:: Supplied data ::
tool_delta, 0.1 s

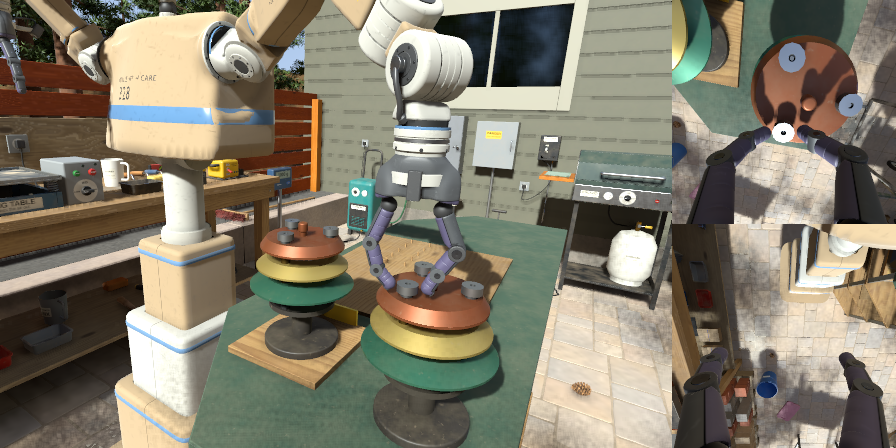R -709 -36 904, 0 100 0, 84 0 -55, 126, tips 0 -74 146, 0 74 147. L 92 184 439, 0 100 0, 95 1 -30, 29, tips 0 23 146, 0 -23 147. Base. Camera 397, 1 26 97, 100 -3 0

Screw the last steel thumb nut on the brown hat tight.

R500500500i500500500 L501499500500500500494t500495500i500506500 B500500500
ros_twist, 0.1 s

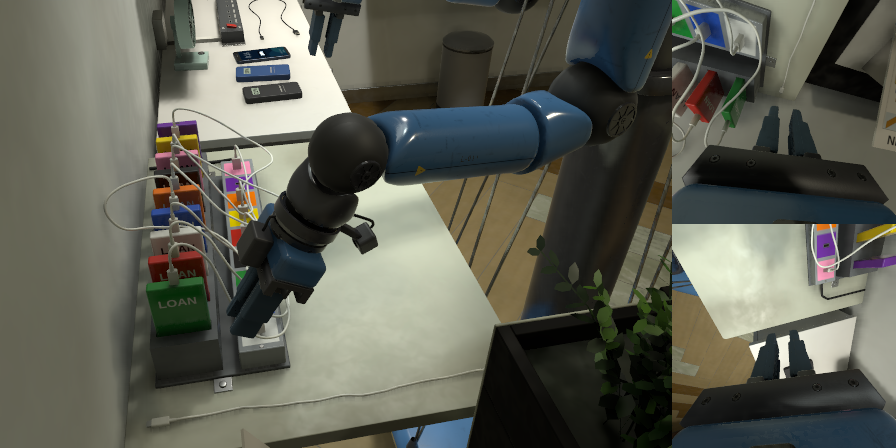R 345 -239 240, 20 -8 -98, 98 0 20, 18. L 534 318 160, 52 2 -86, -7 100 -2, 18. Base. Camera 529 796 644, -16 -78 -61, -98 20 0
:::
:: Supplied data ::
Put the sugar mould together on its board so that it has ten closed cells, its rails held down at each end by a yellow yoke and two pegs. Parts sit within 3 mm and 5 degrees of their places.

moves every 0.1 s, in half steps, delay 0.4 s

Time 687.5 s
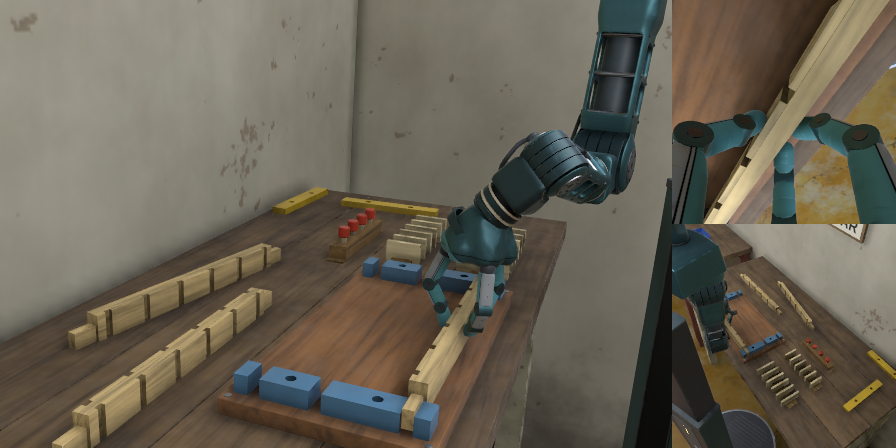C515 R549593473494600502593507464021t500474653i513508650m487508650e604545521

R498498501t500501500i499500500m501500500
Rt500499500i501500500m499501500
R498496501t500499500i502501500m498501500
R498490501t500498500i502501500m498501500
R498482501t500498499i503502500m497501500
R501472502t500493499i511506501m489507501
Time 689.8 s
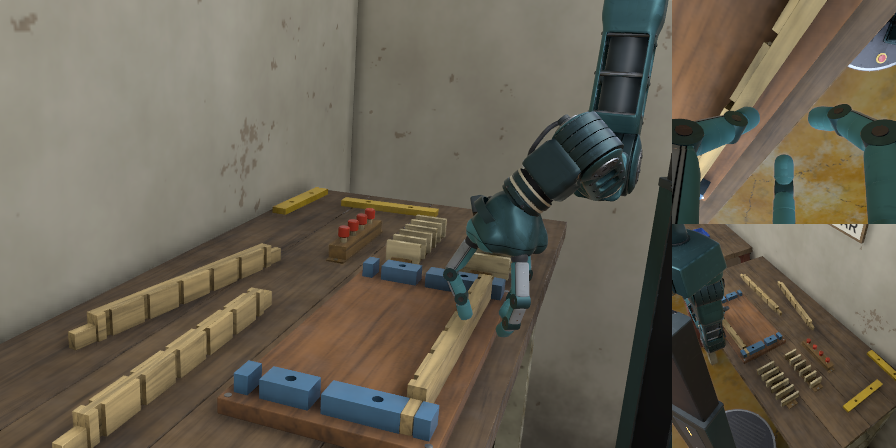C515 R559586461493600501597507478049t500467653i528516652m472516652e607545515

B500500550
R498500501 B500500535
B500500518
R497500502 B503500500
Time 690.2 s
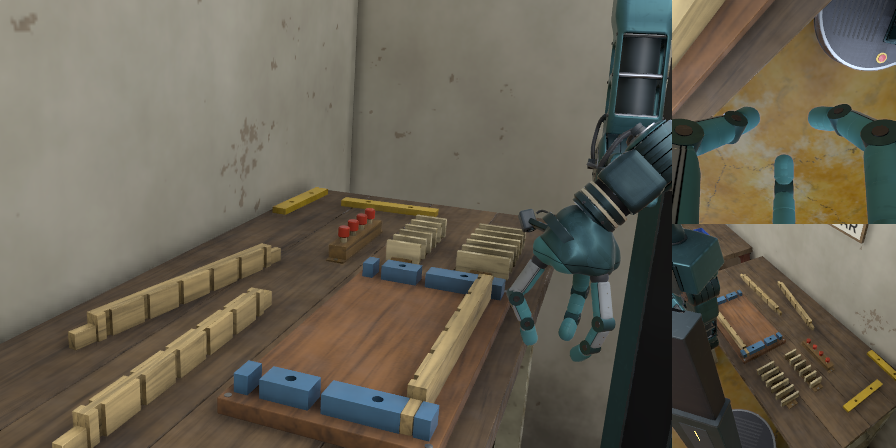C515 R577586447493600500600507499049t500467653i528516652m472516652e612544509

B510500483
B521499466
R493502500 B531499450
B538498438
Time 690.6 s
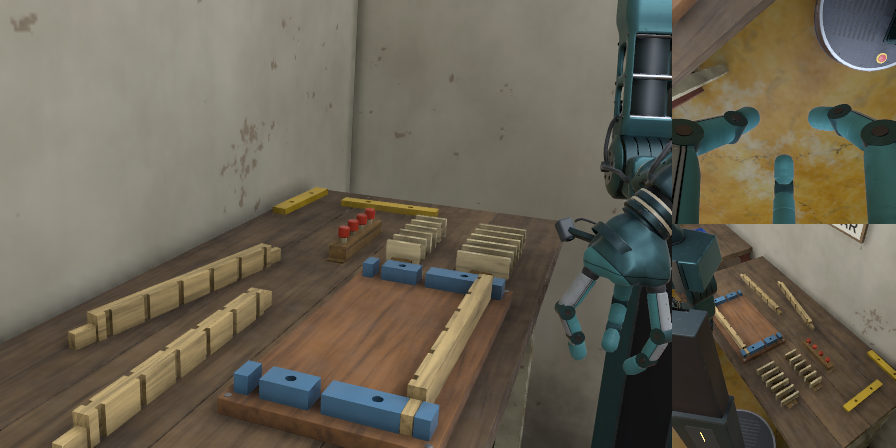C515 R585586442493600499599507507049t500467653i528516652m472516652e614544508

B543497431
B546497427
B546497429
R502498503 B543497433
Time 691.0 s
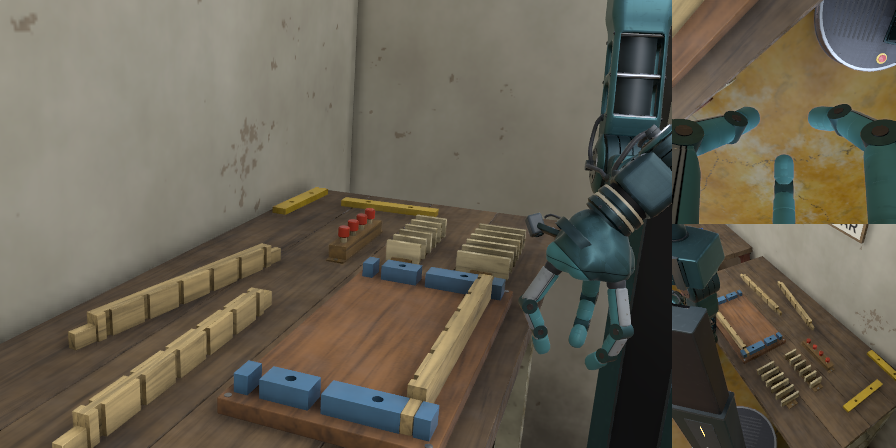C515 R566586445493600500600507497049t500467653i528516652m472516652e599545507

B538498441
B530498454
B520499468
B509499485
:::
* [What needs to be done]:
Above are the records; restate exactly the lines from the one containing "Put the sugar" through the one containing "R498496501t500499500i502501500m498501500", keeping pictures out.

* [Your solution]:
Put the sugar mould together on its board so that it has ten closed cells, its rails held down at each end by a yellow yoke and two pegs. Parts sit within 3 mm and 5 degrees of their places.

moves every 0.1 s, in half steps, delay 0.4 s

Time 687.5 s
C515 R549593473494600502593507464021t500474653i513508650m487508650e604545521

R498498501t500501500i499500500m501500500
Rt500499500i501500500m499501500
R498496501t500499500i502501500m498501500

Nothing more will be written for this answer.